Outrun Change

We need to learn quickly to keep up with the massive change around us so we don't get run over. We need to outrun change.

News from Bakken oil patch

Rig in western North Dakota. Photographer was given tour of site resulting in many nice photos. “Oil Rig” by Lindsey G is licensed under CC BY 2.0

A few tidbits from western North Dakota:

  • More signs of a rebound
  • Amy Dalrymple joins staff of Bismarck Tribune
  • Dakota Access Pipeline begins commercial operations

6/3/17 – Star Tribune – North Dakota oil industry shows signs of a rebound – Drilling and employment is picking up in the North Dakota oil patch.

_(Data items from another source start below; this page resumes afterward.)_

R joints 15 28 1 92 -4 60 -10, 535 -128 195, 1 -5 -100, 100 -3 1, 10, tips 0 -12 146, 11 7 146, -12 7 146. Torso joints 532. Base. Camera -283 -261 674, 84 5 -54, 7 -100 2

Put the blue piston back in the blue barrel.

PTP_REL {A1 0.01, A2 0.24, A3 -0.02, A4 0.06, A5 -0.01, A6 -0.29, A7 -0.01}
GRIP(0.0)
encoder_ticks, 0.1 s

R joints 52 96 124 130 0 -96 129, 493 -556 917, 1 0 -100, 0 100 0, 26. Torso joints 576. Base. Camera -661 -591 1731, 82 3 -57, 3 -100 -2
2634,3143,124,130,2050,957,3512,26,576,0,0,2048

Article illustrates this by telling the tale of several guys who have been out of work for a while but have been rehired.

Several analysts are quoted saying the industry is bouncing back.

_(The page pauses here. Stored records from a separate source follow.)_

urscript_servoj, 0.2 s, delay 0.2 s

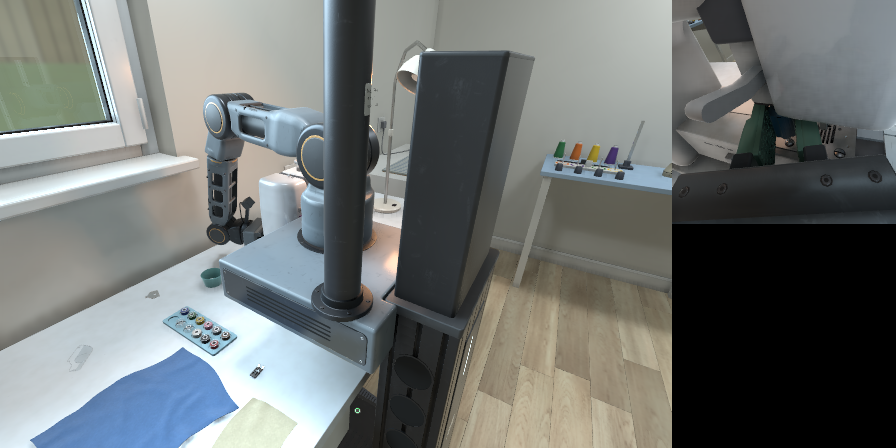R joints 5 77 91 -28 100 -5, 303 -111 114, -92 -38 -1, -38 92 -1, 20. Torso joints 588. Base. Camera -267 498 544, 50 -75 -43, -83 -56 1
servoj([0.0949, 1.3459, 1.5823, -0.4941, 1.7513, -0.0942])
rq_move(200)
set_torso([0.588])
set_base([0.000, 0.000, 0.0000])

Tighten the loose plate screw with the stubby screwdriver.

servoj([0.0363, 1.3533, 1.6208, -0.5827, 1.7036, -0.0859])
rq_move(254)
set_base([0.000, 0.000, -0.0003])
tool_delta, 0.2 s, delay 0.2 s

Interesting stats in the article:

  • An oil rig is 13 stories tall, weighs 275 tons, and costs somewhere between $50,000 and $70,000 per day to operate.
  • Rig count: 51 now, 218 at high point in December 2012, 27 at low point in May 2016.
  • Oilfield employment in the state is 16,400 in April 2017, which is up 10% over same month in 2016.
  • Online postings for open jobs were at the highest in April over the last year and are up 94% from prior year. A trade group representative says there are likely 1,000 open oil jobs in western North Dakota.
  • Total production in Bakken is down 1.5% in the last 12 months. Meanwhile production in the Permian basin is up 25% in the last year.

Efficiency drivers:

  • Six wells on one pad is common now; two on a pad was rare early in the boom.
  • Time to drill a well to total depth is between 13 and 18 days now compared to 43 days a decade ago.
  • Each rig in operation is generating 38% more oil in the last year. Yeah, I double checked the comment – that is the increased productivity in one year.

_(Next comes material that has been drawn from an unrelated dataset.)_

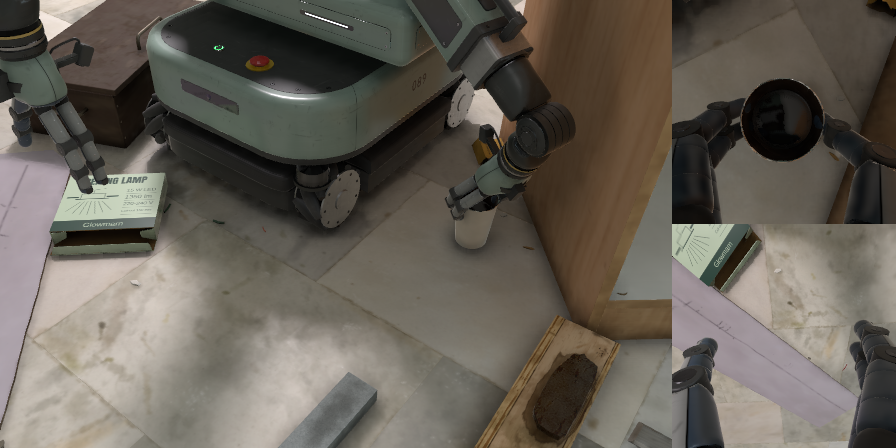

6/1/17 – Bismarck Tribune – Dalrymple joins Tribune staff – Amy Dalrymple is a reporter/writer in North Dakota who has been freelancing and selling her articles to multiple papers in North Dakota. She is prolific in her writing. I have only a vague idea of how much time it would take to write a serious article of sellable quality. She posts a huge number of articles.

There is a small handful of writers whose work I will read merely because they have the byline – Ms. Dalrymple is one of those. If you have interest in North Dakota, Bakken, or oil, you really ought to keep an eye out for her writing.

I am amazed at her production level.

Congratulations to her on joining the staff of the Bismarck Tribune.

“Rig” by Lindsey G is licensed under CC BY 2.0

6/2/17 – Williston Herald – Oil Flowing through Dakota Access pipeline – Testing is complete.

Oh, about that “leak” you heard about in DAPL. It occurred during pressure testing, to make sure the pipeline could handle more than the planned pressure. There was a containment crew on hand to clean up the leak.

Also, had you hear about the massive size of the leak? Yeah, neither had I.

It was twenty gallons. Not 20 barrels. Twenty gallons. Less than half a barrel.

The pipeline owner announced the pipeline is fully operational.

There are six terminals in the Bakken area and several mid-stream companies have tie-ins to the pipeline so they can feed directly.

Lynn Helms estimates that producers will be able to save anywhere from $2 up to $7 a barrel in shipping costs with the pipeline open.

6/1/17 – Star Tribune – $3.8 billion Dakota Access oil pipeline begins service – Pipeline has begun commercial service.

Commitments are in place for shipping 520K barrels daily. A DOT-111 tank car can carry 34,500 gallons. At 42 gallons to a barrel of oil, that would be 821 barrels per tank car.

That means 520,000 barrels of oil would fill up 633 tankers.

At typical load of 100 cars per unit shipment, that means there are 7 long loads of oil cars that won’t be rolling across the prairies. Every day.

That mean the risks of oil spills just dropped dramatically.